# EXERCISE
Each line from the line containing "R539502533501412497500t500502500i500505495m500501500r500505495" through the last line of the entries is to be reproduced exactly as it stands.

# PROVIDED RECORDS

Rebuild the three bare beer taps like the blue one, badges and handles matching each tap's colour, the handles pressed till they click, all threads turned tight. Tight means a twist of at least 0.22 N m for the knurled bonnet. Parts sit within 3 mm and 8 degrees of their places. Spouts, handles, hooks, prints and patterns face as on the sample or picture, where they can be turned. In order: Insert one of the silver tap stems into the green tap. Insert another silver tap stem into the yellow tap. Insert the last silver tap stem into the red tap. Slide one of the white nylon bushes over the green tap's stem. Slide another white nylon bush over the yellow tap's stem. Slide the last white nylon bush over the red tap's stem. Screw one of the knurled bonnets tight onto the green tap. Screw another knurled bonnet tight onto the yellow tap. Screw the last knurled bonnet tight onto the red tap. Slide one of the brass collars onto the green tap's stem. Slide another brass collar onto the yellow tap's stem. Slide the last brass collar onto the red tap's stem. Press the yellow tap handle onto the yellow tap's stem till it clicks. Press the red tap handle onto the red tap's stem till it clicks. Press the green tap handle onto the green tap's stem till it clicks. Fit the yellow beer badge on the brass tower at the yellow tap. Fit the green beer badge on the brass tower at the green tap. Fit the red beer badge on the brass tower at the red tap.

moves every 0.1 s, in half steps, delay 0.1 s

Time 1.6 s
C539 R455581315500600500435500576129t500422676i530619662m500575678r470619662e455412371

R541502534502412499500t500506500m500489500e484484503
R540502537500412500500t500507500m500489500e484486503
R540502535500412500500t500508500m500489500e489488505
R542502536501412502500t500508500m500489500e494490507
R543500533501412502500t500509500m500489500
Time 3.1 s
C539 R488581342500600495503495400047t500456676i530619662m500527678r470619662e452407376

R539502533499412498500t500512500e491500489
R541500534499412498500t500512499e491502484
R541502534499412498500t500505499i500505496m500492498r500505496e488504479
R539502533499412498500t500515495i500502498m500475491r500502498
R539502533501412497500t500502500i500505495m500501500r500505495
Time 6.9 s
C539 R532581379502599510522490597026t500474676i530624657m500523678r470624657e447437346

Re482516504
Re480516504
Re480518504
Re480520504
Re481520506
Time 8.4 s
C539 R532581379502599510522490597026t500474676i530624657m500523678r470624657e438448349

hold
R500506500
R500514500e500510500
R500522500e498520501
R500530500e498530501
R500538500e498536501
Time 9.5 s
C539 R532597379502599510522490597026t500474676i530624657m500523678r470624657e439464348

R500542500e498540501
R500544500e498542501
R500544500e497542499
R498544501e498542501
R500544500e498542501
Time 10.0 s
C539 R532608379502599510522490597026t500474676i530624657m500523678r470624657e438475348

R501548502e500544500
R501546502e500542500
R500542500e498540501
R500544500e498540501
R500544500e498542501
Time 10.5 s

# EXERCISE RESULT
R539502533501412497500t500502500i500505495m500501500r500505495
Time 6.9 s
C539 R532581379502599510522490597026t500474676i530624657m500523678r470624657e447437346

Re482516504
Re480516504
Re480518504
Re480520504
Re481520506
Time 8.4 s
C539 R532581379502599510522490597026t500474676i530624657m500523678r470624657e438448349

hold
R500506500
R500514500e500510500
R500522500e498520501
R500530500e498530501
R500538500e498536501
Time 9.5 s
C539 R532597379502599510522490597026t500474676i530624657m500523678r470624657e439464348

R500542500e498540501
R500544500e498542501
R500544500e497542499
R498544501e498542501
R500544500e498542501
Time 10.0 s
C539 R532608379502599510522490597026t500474676i530624657m500523678r470624657e438475348

R501548502e500544500
R501546502e500542500
R500542500e498540501
R500544500e498540501
R500544500e498542501
Time 10.5 s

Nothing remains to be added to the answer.